I created a pretty basic inverse kinematic system that follows some fairly simple logic:

  1. Solve the triangle created by the line connecting the shoulder to the target position, the upper arm, and the lower arm + hand
  2. Choose the plane in which the solved triangle will be placed
  3. Determine the locations of the 3 corners of the triangle using this plane
  4. CFrame the arm parts, which are anchored and not welded to anything, end to end based on these positions.

Code for steps 1-3:

P1 = ShoulderPos
--Solve for in-plane angle using cosine rule
local CosTheta = (TargetDist^2 + L1^2 - (L2+L3)^2)/(2*TargetDist*L1)
local Theta = math.acos(CosTheta)

local BendDistance = L1 * math.sin(Theta)
local StraightDistance = L1 * CosTheta

BendDir = TargetDir:Cross(,1,0))

if Side == "Left" then
	Normal = BendDir:Cross(TargetDir)
	Normal = TargetDir:Cross(BendDir)

--Find the points
P2 = P1 + StraightDistance*TargetDir + BendDistance * BendDir
--Find P3
local Dir = (TargetPos - P2).Unit
P3 = P2 + Dir * L2

The problem arises in step 2, choosing the plane. Currently the code is set to takes the cross product of the direction vector from shoulder to target and the global vertical, and use the resultant vector as direction the elbow joint displaces in, which along with the direction vector to the target, defines the plane.

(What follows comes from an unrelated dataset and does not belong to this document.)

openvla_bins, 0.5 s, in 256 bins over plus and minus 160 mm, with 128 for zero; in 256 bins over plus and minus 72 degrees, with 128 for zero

As the vector from the cross product always lies in the horizontal plane, I thought the arms would remain level and I could apply an extra rotation as needed. Instead I get this:

The plane rotates in weird ways when the target position moves up and down. I’ve tried various different methods of defining the plane to little success, has anyone got any advice?